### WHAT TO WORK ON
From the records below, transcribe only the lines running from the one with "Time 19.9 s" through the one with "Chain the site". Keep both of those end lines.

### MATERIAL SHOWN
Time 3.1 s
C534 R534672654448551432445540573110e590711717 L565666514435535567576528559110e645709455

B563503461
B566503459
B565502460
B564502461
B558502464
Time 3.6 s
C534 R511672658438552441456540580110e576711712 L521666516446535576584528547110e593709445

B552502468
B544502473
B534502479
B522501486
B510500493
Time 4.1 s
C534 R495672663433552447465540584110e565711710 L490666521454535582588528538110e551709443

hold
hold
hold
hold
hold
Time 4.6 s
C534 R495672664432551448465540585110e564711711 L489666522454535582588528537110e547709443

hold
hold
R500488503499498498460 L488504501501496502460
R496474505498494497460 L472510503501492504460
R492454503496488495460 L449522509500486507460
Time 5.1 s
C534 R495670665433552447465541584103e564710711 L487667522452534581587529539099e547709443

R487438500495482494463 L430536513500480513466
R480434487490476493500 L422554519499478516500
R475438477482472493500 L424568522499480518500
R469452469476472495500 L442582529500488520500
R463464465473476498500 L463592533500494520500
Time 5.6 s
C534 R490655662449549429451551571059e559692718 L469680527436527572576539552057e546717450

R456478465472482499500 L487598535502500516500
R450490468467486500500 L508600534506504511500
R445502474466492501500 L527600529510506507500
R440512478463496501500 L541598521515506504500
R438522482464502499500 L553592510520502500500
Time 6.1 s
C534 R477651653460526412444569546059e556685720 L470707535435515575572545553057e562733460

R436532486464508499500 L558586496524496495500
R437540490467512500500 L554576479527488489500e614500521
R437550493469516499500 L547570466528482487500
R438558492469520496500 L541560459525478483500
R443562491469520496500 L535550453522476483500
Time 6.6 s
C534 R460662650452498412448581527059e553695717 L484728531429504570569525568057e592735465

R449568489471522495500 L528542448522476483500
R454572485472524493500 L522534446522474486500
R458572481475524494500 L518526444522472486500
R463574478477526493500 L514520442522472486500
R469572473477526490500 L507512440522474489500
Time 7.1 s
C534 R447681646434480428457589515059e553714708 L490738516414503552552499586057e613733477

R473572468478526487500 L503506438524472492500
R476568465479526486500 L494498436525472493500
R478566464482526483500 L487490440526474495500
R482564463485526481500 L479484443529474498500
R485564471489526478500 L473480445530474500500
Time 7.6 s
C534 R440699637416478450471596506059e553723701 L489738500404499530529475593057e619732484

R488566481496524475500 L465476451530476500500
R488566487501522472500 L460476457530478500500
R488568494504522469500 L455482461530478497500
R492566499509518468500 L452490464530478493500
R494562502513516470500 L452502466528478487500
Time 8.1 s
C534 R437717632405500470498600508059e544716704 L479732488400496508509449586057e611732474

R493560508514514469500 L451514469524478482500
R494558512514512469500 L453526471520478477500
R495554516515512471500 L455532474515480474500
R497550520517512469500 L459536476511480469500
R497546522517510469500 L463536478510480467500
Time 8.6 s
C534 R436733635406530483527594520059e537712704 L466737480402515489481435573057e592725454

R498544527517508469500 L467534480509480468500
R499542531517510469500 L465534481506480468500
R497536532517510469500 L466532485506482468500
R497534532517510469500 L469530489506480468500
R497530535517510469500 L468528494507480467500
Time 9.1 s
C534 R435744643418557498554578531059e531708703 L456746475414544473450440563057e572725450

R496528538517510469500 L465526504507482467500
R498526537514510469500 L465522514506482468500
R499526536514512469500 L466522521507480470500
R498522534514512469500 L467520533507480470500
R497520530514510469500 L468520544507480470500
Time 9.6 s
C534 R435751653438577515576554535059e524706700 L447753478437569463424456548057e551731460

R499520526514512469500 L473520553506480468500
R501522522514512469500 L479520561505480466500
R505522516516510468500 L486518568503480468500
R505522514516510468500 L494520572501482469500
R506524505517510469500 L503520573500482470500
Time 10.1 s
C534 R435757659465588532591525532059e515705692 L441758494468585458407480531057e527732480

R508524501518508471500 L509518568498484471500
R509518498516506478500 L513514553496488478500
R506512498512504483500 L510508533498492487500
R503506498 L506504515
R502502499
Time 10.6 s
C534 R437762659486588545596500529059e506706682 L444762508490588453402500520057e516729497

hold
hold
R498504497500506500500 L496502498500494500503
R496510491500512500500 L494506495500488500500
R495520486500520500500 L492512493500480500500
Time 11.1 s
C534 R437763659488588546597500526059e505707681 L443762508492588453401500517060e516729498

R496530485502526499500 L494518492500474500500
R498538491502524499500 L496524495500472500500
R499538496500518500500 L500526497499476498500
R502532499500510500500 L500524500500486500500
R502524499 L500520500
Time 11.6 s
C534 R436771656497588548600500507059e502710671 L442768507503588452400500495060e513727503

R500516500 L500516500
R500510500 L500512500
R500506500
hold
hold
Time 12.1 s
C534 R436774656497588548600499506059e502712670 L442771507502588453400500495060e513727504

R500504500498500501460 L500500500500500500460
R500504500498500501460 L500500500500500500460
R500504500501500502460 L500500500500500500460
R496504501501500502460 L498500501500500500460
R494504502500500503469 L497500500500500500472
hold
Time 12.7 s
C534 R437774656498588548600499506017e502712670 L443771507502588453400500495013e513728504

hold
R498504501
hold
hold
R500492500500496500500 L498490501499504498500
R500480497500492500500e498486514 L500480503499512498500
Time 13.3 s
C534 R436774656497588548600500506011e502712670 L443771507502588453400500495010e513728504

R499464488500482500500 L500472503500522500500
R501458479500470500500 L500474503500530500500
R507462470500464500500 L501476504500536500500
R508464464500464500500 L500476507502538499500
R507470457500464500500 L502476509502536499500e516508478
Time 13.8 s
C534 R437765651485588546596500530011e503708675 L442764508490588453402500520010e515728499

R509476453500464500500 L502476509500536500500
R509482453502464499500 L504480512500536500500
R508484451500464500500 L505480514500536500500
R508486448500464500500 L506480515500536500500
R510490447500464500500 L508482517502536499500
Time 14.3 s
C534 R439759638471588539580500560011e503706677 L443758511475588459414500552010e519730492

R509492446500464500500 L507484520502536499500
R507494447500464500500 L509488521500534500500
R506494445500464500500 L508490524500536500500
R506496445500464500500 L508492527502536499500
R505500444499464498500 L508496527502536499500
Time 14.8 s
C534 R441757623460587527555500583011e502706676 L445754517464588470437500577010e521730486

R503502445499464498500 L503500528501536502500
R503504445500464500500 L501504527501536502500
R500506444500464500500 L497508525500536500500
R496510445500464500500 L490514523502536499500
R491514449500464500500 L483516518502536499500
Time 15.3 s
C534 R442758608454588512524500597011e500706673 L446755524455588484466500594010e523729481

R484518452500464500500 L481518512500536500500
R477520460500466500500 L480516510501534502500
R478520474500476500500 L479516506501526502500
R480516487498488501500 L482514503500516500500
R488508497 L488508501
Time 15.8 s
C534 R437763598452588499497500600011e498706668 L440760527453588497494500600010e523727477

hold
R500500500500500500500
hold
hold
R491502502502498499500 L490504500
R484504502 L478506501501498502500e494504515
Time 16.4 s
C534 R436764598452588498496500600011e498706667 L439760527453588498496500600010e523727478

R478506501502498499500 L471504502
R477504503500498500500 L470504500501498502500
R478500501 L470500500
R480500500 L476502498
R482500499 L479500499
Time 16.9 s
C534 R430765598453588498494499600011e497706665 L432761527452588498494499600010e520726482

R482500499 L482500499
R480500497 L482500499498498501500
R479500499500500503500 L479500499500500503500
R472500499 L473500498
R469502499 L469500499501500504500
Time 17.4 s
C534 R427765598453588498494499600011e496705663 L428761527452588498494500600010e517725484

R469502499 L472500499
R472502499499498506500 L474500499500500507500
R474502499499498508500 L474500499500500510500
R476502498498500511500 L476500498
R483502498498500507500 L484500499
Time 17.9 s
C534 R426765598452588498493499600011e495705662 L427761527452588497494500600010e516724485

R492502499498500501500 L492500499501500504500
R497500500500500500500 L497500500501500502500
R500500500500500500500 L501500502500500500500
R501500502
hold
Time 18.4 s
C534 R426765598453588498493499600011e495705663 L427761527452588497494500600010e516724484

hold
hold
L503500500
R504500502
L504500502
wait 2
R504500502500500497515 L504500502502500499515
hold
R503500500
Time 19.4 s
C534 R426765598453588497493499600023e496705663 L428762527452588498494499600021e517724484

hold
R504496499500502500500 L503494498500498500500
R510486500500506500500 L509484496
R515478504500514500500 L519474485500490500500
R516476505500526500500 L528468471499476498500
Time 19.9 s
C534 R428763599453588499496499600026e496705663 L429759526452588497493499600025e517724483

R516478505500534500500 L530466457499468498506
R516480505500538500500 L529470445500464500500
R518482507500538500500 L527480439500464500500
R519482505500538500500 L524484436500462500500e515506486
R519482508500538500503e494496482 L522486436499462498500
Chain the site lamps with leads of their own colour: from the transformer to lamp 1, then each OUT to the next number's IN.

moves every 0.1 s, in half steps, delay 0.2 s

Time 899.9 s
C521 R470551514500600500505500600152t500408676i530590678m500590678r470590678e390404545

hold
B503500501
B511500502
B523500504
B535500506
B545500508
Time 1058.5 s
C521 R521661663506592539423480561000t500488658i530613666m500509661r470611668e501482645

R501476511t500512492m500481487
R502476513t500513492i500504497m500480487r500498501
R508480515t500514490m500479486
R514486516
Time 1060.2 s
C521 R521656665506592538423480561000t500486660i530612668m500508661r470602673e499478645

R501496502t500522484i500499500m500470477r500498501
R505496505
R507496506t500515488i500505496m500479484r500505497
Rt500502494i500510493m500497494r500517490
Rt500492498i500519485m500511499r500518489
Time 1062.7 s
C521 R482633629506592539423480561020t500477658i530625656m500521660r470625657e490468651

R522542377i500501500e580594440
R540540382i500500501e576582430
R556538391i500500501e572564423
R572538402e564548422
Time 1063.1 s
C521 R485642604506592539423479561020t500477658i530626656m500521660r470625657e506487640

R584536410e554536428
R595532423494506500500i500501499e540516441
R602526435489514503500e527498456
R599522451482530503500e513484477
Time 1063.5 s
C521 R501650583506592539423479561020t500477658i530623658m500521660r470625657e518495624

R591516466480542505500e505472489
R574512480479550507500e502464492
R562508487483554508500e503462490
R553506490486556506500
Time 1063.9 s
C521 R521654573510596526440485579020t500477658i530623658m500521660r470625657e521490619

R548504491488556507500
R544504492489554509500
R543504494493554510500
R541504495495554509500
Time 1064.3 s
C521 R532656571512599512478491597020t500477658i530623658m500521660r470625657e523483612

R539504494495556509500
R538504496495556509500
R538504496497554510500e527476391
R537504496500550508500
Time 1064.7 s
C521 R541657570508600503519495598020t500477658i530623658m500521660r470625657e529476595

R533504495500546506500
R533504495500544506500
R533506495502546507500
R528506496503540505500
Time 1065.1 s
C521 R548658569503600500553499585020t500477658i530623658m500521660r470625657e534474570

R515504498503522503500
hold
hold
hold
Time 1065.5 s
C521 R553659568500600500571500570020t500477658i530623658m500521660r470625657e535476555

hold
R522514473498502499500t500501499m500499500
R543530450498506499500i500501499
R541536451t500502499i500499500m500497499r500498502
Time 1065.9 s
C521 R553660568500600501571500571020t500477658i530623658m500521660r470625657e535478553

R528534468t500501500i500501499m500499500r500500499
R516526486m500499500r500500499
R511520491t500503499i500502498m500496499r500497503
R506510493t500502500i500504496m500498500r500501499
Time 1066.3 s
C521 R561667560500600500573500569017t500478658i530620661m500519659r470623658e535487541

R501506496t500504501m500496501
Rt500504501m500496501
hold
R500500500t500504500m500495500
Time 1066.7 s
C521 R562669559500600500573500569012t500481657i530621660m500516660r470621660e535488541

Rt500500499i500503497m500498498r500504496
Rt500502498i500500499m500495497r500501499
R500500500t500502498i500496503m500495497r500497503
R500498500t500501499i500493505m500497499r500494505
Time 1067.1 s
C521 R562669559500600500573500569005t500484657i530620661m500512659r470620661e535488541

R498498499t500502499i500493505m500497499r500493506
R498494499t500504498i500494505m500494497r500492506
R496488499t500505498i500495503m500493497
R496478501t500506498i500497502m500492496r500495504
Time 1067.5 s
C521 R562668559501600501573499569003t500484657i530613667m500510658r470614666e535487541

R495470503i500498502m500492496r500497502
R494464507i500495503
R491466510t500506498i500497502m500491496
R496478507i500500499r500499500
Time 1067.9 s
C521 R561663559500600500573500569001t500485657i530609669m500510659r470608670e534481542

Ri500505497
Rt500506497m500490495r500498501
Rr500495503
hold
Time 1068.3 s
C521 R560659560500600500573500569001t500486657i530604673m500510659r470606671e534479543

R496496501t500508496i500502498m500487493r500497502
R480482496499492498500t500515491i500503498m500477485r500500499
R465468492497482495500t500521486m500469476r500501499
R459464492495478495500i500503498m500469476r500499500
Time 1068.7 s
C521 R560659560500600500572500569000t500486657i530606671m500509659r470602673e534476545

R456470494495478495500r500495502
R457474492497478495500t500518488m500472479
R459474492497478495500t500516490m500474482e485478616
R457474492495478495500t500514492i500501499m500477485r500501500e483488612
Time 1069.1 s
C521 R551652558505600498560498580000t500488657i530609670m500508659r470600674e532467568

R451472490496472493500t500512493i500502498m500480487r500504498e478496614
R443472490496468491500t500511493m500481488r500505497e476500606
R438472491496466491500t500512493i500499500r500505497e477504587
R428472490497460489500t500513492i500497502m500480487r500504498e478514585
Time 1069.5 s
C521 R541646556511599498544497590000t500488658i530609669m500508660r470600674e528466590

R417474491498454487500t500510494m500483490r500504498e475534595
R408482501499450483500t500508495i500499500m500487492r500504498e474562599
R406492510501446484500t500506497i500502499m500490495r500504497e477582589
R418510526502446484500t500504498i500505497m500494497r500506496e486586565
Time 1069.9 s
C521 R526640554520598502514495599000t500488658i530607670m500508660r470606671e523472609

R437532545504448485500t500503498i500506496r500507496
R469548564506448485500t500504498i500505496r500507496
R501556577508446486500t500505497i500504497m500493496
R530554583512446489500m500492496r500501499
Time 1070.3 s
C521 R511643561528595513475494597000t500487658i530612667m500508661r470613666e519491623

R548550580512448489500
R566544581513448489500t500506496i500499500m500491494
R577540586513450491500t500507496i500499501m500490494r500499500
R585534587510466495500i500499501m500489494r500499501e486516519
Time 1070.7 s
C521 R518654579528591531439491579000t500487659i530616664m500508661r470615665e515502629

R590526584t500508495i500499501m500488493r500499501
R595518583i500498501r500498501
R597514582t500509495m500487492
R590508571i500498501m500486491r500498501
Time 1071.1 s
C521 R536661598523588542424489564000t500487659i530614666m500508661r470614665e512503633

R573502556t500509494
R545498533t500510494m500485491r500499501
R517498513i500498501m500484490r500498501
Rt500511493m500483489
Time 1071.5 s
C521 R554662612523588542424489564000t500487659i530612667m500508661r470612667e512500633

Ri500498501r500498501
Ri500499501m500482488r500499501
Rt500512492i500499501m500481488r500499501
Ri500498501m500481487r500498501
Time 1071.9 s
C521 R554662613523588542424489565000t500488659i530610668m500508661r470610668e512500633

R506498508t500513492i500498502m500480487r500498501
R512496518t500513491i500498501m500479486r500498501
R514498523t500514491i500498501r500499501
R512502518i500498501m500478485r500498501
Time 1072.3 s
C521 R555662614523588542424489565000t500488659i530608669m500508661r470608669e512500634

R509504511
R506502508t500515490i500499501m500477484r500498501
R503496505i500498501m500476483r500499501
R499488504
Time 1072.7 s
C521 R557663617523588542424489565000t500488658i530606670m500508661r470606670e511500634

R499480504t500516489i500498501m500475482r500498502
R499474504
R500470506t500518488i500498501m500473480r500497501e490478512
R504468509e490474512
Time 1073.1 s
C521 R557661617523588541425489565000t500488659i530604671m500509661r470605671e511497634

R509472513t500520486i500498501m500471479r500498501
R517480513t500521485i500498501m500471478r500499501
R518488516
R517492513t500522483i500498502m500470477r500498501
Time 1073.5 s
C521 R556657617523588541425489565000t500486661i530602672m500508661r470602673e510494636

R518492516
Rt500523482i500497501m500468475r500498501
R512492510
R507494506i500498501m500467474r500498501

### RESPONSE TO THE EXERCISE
Time 19.9 s
C534 R428763599453588499496499600026e496705663 L429759526452588497493499600025e517724483

R516478505500534500500 L530466457499468498506
R516480505500538500500 L529470445500464500500
R518482507500538500500 L527480439500464500500
R519482505500538500500 L524484436500462500500e515506486
R519482508500538500503e494496482 L522486436499462498500
Chain the site lamps with leads of their own colour: from the transformer to lamp 1, then each OUT to the next number's IN.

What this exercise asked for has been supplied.